Blog Post Week 3: Stephen

seated scribeseated scribe hands

The piece from the text that I chose to examine is the Seated Scribe, from Saqqara, Egypt.  The piece was made around 2551-2528 B.C. It was carved with from sandstone. The sculpture depicts a man sitting with his legs crossed, holding a scroll. The statue was discovered in 1850 by a French archaeologist named Auguste Mariette. The work now resides in The Louvre, in Paris.

Overall, the work differs from a lot of other ancient Egyptian sculptures in several key ways. First, it retains its original paint, which gives the statue a much livelier feel. In addition, the statue is much more naturalistic and individual in comparison to some other ancient Egyptian works. You can plainly see excess fat around the scribe’s chest and belly, and there is a look of contentment on his face.

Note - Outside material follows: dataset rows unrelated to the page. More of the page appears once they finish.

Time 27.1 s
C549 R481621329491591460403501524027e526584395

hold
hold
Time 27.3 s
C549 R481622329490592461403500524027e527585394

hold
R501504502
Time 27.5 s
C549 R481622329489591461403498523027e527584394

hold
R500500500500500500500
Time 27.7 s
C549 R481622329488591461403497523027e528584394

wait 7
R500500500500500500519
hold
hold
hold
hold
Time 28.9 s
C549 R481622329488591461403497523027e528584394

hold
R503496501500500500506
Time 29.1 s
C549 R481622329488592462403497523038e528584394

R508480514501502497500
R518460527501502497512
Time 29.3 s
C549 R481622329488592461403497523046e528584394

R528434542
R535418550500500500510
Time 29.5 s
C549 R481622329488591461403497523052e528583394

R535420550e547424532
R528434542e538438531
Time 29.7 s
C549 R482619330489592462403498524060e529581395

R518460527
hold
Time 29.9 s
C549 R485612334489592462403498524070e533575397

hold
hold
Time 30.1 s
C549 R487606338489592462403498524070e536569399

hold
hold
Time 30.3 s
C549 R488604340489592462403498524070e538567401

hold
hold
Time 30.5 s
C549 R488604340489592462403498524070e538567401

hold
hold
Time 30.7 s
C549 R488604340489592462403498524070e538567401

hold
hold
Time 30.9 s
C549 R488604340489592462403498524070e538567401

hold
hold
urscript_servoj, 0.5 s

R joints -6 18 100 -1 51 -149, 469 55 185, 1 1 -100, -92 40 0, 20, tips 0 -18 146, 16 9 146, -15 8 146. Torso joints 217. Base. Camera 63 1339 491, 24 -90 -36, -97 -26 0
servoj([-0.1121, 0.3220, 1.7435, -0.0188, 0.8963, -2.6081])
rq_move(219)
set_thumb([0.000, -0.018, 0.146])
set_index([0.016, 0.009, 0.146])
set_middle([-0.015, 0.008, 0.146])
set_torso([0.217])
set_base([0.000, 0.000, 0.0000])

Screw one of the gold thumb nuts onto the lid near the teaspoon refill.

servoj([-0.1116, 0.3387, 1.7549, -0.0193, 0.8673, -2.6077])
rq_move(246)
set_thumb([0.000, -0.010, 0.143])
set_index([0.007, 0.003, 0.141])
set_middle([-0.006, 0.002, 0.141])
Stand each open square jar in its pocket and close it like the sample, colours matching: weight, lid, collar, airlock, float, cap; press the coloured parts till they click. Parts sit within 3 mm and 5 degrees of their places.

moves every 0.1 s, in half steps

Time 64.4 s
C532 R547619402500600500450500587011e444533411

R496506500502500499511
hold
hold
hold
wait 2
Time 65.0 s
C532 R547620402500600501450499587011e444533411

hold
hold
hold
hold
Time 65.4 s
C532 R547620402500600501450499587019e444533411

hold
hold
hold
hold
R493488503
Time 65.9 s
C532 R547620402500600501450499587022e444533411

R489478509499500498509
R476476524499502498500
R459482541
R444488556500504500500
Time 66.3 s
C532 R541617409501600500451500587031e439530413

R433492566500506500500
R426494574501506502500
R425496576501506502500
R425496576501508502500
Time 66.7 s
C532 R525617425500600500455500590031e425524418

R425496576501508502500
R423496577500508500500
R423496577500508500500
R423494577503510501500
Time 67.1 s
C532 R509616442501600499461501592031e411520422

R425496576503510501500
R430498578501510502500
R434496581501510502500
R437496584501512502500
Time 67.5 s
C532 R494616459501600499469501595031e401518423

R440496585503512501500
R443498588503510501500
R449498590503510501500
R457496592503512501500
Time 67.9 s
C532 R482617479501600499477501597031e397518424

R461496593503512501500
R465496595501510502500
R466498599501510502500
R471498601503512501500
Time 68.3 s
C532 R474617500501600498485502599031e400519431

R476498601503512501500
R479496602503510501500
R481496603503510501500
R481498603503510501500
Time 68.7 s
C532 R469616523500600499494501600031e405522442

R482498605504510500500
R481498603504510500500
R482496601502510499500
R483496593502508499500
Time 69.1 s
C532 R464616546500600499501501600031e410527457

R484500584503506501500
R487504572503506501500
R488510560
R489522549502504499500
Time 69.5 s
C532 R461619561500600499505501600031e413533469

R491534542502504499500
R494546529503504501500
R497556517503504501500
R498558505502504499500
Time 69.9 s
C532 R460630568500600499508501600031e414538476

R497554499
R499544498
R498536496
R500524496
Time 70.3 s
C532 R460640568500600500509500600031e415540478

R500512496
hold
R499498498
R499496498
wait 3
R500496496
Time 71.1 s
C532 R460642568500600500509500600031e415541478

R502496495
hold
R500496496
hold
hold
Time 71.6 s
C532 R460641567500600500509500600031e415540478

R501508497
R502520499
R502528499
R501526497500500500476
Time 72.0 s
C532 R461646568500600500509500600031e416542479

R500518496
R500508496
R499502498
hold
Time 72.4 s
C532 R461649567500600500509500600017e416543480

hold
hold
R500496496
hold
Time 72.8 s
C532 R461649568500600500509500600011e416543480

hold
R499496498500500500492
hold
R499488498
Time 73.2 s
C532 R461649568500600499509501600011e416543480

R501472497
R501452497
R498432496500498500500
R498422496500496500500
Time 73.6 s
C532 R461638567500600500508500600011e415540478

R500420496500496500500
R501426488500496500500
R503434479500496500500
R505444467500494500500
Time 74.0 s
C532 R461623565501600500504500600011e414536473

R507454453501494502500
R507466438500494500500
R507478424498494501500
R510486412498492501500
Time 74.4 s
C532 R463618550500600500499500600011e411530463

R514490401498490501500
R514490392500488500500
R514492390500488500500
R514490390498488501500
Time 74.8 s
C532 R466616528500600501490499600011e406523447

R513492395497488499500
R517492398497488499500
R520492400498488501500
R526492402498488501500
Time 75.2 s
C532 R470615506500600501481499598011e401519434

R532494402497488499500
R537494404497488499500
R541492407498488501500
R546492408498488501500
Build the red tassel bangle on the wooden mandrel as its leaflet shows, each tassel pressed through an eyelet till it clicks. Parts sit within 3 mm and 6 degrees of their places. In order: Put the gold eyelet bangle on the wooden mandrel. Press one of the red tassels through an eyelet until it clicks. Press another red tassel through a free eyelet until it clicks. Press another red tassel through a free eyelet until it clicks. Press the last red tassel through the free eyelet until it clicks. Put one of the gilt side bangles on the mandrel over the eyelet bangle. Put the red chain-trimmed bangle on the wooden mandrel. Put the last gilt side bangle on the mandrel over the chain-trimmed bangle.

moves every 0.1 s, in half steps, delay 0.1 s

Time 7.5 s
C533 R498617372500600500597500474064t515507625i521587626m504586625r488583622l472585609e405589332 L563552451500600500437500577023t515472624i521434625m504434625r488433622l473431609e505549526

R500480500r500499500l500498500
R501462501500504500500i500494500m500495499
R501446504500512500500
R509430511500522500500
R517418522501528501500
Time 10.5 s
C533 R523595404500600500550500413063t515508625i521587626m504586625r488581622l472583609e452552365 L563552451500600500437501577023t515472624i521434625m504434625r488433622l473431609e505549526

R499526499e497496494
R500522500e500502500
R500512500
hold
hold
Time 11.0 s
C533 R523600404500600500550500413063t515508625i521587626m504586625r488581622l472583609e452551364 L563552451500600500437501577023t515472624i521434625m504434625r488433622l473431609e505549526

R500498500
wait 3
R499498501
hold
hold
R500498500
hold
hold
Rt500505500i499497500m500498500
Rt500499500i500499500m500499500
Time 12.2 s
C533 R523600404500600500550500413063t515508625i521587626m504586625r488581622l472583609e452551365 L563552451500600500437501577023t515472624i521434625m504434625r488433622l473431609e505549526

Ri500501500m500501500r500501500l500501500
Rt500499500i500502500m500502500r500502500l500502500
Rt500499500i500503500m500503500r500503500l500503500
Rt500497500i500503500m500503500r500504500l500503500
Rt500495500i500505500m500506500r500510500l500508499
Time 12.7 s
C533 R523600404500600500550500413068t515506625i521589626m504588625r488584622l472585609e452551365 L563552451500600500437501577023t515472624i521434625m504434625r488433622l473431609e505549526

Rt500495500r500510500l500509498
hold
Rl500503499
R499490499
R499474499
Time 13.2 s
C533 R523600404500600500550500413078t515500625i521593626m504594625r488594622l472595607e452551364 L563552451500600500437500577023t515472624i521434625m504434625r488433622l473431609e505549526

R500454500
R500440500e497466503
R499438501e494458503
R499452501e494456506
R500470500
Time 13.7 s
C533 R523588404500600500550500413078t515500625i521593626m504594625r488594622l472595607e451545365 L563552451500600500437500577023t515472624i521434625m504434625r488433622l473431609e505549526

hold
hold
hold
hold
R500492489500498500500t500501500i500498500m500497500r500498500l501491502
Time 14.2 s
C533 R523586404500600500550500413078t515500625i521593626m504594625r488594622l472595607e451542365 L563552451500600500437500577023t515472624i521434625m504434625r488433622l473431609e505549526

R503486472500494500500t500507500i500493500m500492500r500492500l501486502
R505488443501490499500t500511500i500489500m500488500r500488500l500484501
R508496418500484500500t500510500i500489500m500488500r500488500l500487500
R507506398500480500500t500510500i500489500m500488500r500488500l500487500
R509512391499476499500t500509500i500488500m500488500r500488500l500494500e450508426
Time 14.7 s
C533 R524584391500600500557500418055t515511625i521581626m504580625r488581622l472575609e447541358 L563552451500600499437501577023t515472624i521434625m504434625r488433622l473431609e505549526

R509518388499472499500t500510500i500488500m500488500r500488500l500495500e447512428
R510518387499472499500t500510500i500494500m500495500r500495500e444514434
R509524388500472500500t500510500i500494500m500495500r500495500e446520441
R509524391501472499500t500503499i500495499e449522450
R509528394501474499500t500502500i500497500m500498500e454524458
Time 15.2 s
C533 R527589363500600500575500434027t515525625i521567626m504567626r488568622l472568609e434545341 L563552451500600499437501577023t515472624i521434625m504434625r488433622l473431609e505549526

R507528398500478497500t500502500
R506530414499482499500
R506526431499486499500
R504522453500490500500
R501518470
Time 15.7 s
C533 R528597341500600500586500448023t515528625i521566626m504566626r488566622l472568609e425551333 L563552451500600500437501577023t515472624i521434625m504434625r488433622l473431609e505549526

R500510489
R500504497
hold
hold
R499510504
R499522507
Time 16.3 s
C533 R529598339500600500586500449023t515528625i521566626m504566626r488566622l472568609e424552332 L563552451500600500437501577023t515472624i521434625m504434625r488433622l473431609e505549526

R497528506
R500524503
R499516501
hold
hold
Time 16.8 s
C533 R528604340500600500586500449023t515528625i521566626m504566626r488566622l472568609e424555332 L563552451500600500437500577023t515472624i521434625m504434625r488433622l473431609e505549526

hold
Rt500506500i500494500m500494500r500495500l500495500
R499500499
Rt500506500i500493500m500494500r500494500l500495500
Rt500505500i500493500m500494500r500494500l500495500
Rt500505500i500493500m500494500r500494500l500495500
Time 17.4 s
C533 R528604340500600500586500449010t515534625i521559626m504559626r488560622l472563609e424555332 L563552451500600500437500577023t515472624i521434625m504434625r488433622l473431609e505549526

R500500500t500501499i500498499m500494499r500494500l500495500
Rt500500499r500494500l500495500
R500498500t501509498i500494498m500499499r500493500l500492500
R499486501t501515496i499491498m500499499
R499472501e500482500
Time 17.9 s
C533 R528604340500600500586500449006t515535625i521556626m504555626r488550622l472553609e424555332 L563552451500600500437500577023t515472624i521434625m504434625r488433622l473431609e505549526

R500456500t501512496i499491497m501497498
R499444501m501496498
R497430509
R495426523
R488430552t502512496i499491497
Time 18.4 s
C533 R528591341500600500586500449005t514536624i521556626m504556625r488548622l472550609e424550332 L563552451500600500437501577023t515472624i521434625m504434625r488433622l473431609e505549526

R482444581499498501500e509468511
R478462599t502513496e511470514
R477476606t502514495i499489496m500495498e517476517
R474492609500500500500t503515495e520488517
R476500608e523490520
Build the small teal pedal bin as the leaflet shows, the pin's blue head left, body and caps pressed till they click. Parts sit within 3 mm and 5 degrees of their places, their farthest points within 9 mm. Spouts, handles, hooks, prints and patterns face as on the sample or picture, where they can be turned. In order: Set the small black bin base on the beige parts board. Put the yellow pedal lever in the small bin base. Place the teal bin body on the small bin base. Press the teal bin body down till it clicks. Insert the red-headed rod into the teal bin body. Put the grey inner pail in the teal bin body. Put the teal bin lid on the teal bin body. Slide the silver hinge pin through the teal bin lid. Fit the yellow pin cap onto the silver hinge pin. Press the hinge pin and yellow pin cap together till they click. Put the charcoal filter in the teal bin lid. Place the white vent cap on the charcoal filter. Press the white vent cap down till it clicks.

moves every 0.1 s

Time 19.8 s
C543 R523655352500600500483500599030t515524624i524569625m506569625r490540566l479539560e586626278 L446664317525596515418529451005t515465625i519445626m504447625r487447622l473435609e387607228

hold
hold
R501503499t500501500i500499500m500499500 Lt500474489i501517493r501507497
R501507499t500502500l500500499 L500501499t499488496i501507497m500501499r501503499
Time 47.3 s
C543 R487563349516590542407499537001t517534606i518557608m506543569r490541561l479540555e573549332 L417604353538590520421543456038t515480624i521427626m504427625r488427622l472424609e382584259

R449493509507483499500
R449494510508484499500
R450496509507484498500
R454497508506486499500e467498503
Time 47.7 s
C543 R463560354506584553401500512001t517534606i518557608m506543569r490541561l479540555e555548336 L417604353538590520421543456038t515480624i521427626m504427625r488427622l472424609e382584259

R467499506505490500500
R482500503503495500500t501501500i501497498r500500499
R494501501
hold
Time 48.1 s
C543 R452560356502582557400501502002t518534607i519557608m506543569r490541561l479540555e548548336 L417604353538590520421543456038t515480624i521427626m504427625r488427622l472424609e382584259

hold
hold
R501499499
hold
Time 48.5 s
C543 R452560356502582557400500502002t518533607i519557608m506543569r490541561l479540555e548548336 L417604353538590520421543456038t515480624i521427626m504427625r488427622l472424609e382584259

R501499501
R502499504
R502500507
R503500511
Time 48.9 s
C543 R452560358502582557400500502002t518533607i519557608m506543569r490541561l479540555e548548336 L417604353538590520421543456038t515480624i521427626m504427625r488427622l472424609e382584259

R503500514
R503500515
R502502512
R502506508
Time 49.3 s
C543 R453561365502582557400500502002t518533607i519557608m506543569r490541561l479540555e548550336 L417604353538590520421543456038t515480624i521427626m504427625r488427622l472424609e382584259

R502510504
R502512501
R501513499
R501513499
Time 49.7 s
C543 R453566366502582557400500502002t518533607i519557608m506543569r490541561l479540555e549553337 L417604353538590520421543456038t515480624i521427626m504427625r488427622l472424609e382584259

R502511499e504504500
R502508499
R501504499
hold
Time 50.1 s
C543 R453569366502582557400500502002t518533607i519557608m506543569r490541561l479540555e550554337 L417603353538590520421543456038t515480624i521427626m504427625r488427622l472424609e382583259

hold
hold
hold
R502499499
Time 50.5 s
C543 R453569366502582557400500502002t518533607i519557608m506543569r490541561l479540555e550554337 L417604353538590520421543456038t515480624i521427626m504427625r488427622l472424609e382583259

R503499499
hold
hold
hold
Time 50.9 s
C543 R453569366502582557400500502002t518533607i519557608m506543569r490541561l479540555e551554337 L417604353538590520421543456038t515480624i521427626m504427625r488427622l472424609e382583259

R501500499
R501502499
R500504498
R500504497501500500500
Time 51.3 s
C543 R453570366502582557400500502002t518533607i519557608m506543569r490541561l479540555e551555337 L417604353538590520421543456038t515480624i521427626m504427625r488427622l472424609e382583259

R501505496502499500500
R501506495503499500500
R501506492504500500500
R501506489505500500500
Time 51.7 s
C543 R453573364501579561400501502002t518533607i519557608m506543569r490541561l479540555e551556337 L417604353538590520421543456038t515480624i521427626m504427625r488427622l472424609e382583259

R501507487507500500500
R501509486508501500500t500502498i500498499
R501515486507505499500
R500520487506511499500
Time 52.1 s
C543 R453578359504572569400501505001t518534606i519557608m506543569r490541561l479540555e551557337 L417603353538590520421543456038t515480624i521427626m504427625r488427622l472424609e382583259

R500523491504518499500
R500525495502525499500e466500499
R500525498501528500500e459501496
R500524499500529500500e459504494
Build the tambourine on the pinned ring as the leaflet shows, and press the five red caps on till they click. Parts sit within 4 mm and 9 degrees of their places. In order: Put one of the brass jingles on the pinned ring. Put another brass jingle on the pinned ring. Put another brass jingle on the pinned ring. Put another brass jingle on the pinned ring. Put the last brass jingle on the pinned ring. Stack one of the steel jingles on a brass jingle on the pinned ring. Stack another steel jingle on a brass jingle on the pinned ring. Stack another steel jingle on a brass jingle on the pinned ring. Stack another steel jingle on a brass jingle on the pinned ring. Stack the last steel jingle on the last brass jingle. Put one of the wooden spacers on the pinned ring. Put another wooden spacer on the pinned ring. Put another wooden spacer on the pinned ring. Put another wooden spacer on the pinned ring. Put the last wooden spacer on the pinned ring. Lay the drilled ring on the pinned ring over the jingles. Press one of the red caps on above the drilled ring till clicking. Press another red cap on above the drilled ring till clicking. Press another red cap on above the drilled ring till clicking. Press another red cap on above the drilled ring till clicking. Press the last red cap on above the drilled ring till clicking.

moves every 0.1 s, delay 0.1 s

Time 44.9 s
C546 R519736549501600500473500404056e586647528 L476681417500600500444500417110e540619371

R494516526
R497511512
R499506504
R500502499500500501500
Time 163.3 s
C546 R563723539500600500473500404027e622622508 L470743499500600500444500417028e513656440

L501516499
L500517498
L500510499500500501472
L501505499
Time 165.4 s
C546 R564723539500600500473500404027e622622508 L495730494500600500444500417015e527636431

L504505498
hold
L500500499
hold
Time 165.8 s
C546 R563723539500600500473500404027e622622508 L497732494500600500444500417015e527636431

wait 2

Overall the painting is very naturalistic for its time. The figure is comprised of the curved lines characteristic of a real human, even down to the slight curve of his mouth into what is not quite a smile. The paint that is added to the sculpture further asserts this feel of reality, as it conveys natural skin tones and eye colors. The texture of the sculpture is very smooth, with little depth, which creates the implied texture of smooth skin.

Other than the scroll in the scribes left hand, the sculpture is very symmetrical, with even proportions in the face, and limbs going the same direction on either side. The statue is painted in even tones, calm tones, with very little contrast. This reflects the fact that the figure is content, or that his is doing what he should be. Further adding to the personalized feel of the sculpture are some of its odd features. The lips are abnormally thin, the eyes abnormally large, and the hands are oddly small for a figure of its size. There is a lack of normal Egyptian emphasis on the face and head (no headdress, very little make-up) that draws the eye to what the scribe is actually doing. This takes the mind away from what he is, and towards what he does. Although the sculpture doesn’t have the usually attention to the head and face, special attention was given to the eyes, as they were sculpted and painted in great detail when compared to the rest of the sculpture.

The sculpture is complete, meaning that no stone is left where it shouldn’t naturally be. Stone is removed under the figures arms, around his head and neck, and all the way around the back. This is not typical of other Egyptian sculptures, such as those of royalty.

Though the scribe seems to depict someone of lesser clout than many of the royal works, the scribe must have been important, as he had his own tomb, where the sculpture was found. Scribes in ancient times were very highly regarded, as they were some of the very few who knew how to read and write.

In summation, while works of depicting royalty in ancient Egyptian culture are much more idealized, the Seated Scribe strives to depict the reality of an everyday man. Everything in the sculpture, from the line formulation, to the colors, to the way it was carved convey something much more natural than what we see from other more stylized works.

Sources:

Work The Seated Scribe. (n.d.). Retrieved from https://www.louvre.fr/en/oeuvre-notices/seated-scribe

Adams, L. (2011). A history of western art. New York, NY: McGraw-Hill.